Ces deux catégories de procédés peuvent se faire
tout en douceur, sans même qu'il soit besoin qu'un patron exigeant
vienne poser sa main sur l'épaule d'un rédacteur. Il suffit de
trouver la bonne idée de dossier, le bon timing, l'occasion (« Tiens
untel passe sur Paris cette semaine, ça pourrait être l'occasion
d'une interview ») et tout le monde va trouver cela très
naturel. Parce que des méthodes pour gérer une rédaction, celles
qui passent le mieux sont toujours celles qui se font en adhésion
avec l'équipe.
Le rouage parfait dans la machine
D'ailleurs, de la même façon qu'il existe
plusieurs façons de biaiser le traitement de l'information en faveur
d'un produit, il existe plusieurs façons de s'assurer que la
rédaction d'un magazine le fasse. Et quand un éditeur possède son
propre organe de presse, les choses peuvent parfois être faites en
toute subtilité.
Là encore, on pense tout de suite à la méthode
violente et qui clashe « Tu as dit du mal de notre jeu ?
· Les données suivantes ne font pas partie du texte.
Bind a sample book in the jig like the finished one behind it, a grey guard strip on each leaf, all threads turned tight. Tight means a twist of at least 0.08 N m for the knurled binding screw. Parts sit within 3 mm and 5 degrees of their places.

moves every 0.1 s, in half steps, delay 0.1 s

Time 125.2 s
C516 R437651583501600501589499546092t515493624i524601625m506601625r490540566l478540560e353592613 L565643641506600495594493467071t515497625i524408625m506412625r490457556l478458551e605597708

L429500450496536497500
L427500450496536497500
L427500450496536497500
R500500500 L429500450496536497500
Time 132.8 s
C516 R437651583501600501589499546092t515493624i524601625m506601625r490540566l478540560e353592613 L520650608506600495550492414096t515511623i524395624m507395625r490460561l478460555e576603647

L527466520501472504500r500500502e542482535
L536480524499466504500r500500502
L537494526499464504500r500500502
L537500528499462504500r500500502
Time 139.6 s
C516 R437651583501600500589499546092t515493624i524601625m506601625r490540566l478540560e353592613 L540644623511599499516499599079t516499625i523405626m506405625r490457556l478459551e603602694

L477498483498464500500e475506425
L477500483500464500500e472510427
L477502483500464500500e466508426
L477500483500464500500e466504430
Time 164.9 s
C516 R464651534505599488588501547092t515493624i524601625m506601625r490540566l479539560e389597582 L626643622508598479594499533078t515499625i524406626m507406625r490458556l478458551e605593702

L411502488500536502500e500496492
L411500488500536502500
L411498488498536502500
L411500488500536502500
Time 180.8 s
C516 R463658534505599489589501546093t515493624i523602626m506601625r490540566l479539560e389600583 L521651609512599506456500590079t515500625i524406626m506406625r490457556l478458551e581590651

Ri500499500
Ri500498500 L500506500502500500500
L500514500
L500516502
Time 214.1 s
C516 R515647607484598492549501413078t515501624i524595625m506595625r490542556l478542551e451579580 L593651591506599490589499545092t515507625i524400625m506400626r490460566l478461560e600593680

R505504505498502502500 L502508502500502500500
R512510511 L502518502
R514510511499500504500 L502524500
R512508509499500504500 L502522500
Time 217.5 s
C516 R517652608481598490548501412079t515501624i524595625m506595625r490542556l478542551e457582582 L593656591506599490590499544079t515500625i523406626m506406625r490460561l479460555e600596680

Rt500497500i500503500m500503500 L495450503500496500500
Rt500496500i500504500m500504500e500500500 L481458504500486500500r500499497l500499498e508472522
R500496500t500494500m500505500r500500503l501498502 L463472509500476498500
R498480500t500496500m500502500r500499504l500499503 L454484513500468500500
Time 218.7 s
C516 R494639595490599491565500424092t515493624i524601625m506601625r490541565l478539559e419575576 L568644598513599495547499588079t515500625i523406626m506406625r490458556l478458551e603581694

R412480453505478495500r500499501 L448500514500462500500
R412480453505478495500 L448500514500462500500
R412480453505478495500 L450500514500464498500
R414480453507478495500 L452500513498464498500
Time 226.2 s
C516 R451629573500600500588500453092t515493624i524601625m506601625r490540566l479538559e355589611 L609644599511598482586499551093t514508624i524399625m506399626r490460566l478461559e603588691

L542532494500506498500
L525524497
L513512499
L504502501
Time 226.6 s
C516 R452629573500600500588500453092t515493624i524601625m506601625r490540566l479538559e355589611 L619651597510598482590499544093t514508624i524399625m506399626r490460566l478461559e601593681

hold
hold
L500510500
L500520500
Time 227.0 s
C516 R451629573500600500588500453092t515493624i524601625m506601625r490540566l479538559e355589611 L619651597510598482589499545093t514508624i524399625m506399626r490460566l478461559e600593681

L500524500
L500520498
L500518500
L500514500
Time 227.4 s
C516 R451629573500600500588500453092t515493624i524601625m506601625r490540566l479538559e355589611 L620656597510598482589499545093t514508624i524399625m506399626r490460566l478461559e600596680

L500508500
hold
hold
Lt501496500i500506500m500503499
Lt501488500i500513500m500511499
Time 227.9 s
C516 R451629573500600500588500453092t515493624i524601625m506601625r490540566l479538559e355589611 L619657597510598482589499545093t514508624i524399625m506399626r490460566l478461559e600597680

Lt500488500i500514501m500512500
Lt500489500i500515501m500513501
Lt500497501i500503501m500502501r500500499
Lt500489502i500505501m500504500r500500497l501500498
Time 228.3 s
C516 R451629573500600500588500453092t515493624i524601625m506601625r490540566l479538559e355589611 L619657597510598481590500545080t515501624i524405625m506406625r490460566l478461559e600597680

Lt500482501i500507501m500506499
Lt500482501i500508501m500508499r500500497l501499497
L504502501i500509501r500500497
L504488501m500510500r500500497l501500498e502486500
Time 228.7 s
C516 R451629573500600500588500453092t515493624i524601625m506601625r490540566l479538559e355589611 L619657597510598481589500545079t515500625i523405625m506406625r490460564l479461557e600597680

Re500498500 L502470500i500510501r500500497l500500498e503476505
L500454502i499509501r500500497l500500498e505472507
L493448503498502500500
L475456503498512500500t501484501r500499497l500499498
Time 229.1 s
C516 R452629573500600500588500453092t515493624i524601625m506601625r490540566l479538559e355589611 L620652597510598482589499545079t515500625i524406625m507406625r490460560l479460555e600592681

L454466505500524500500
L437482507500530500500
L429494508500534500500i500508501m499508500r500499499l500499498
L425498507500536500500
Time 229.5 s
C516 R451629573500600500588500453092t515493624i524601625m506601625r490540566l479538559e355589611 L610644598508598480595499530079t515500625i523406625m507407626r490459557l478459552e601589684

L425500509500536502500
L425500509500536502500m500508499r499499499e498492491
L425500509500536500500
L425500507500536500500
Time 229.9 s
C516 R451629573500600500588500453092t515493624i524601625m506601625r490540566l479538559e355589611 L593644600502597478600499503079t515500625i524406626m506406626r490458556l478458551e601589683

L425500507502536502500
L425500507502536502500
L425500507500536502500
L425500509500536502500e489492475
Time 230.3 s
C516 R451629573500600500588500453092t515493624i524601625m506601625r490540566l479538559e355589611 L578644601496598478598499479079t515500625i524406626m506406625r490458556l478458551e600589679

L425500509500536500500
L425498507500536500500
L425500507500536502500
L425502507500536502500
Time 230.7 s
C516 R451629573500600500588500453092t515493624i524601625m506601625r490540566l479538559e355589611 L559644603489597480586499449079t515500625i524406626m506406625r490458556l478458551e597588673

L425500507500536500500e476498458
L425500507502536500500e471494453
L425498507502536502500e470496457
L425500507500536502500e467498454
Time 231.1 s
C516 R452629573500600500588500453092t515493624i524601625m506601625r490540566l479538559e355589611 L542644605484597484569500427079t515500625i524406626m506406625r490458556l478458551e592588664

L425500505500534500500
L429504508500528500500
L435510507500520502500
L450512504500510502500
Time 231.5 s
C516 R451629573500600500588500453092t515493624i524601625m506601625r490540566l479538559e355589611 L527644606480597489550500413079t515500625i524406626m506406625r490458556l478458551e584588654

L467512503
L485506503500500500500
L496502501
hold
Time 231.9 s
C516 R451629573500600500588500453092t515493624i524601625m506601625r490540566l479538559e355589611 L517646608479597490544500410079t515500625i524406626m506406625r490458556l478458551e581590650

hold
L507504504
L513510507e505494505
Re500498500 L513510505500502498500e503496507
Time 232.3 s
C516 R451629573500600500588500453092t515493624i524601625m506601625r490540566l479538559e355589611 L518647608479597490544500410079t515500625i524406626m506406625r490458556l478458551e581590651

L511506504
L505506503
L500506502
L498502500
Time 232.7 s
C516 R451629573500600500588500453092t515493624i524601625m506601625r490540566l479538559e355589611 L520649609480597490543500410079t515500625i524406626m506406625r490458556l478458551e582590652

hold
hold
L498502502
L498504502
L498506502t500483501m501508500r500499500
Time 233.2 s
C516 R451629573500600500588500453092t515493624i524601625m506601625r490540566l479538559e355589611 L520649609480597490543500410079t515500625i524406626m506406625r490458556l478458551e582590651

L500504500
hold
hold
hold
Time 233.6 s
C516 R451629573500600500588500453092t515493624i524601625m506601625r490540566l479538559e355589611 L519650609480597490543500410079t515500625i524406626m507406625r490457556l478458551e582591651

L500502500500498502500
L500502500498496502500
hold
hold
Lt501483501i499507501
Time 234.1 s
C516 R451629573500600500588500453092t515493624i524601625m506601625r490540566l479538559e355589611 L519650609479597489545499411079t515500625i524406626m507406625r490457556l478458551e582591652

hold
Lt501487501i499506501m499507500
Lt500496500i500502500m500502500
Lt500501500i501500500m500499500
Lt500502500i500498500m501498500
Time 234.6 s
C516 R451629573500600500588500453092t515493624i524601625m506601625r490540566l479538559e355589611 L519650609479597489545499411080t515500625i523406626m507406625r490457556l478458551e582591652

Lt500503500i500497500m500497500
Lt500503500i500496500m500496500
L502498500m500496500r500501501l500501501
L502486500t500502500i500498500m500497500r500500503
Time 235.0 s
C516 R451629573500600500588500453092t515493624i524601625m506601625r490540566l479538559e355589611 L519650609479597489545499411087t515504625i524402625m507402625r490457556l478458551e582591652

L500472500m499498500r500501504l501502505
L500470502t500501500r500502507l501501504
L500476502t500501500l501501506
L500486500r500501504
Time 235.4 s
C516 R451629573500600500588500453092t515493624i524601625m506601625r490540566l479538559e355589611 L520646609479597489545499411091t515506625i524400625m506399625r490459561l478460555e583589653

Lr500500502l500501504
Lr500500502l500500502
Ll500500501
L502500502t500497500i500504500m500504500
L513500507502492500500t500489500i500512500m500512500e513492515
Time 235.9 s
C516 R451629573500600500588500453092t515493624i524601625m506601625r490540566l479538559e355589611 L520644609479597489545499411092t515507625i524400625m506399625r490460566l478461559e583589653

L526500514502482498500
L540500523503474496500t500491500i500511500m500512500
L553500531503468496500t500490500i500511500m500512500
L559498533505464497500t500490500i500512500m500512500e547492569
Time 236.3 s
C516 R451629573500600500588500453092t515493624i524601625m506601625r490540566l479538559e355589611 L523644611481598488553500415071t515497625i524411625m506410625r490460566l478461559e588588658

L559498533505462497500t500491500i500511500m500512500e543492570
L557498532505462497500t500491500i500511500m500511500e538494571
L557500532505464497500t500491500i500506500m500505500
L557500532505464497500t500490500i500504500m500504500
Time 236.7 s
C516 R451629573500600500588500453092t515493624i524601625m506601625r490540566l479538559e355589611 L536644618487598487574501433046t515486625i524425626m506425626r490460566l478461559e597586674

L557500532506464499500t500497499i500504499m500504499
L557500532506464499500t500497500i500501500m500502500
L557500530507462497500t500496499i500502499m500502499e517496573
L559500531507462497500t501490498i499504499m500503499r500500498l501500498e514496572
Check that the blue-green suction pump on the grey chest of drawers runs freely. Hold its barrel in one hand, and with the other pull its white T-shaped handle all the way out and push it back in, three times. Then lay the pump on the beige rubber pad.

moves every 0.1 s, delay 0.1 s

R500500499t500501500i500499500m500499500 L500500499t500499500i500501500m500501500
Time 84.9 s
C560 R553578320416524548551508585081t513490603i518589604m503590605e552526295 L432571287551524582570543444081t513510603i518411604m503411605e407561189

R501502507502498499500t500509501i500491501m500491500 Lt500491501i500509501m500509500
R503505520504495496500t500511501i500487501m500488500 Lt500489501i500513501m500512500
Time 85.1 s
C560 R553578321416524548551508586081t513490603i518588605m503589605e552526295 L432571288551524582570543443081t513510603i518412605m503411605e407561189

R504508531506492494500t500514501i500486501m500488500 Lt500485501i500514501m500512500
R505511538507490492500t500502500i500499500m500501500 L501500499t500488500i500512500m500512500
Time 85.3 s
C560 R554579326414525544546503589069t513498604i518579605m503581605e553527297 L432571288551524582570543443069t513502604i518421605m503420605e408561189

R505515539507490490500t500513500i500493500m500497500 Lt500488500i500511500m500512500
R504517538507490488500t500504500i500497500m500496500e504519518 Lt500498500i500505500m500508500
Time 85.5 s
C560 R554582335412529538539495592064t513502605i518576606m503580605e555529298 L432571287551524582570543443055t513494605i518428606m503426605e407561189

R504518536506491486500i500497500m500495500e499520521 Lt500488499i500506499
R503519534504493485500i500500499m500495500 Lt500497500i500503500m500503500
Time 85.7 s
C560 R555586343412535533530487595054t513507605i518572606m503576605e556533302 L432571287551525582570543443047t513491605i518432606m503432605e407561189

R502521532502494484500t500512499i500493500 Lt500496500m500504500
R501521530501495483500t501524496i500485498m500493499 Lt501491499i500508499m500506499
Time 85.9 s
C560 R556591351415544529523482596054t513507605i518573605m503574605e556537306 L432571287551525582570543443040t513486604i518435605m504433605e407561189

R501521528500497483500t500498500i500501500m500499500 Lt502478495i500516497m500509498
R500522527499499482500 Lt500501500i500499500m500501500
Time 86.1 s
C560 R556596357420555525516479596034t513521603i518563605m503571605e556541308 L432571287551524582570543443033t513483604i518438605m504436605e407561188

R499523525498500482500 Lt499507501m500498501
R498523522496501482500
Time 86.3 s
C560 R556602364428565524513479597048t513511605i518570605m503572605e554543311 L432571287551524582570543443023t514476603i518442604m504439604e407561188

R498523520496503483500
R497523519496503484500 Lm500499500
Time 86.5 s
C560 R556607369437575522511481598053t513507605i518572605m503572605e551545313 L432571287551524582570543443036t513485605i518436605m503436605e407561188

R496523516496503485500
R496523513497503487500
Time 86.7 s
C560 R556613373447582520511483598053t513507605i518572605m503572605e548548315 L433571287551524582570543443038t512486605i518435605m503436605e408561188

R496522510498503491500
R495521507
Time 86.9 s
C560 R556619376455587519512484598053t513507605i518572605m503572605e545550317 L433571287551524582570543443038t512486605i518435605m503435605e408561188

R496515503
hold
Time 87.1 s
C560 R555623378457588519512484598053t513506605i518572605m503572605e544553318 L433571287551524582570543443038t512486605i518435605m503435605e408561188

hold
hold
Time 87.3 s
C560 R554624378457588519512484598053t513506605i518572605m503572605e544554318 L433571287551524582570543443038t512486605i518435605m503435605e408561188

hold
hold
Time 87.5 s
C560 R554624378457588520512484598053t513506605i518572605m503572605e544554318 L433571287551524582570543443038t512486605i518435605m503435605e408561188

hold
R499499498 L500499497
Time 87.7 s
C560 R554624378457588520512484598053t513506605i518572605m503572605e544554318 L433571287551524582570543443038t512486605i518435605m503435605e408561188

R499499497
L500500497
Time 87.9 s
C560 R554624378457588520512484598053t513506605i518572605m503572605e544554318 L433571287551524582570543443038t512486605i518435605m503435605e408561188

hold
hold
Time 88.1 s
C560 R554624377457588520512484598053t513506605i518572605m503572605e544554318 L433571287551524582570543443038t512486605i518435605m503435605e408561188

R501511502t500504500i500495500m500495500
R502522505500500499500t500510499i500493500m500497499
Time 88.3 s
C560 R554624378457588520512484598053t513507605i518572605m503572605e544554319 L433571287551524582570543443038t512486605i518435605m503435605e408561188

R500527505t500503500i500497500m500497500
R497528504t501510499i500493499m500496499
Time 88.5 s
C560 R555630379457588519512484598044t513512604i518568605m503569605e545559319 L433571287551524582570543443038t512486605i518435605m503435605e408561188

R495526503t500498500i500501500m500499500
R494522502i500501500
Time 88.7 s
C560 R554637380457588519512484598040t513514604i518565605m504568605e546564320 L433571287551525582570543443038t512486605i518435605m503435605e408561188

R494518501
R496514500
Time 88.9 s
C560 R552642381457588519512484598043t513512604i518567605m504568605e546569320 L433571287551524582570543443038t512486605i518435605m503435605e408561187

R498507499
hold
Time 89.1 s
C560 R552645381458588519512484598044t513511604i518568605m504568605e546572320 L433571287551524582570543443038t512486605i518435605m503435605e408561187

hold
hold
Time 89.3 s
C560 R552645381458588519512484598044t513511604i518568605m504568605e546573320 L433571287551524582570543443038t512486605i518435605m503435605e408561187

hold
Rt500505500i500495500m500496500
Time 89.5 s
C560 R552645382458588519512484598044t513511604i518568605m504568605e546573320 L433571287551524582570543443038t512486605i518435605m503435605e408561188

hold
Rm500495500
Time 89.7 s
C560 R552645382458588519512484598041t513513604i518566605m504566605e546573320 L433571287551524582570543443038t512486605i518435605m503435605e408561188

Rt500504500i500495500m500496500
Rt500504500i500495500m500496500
Tu es viré ». Dans la pratique ça ne se fait pas, ou alors
très rarement. Même si la méthode pourrait permettre de mettre au
pas une équipe en faisant un exemple, c'est le genre de chose qui se
remarque de l'extérieur, avec un journaliste au chômage qui va
expliquer sur son blog ou sur twitter pourquoi il a été mis à pied
et des lecteurs qui vont avoir tendance à suivre le dissident (et
parfois des confrères à lui qui décideraient de poser leur
démission du même coup par principe) dans ses nouvelles aventures.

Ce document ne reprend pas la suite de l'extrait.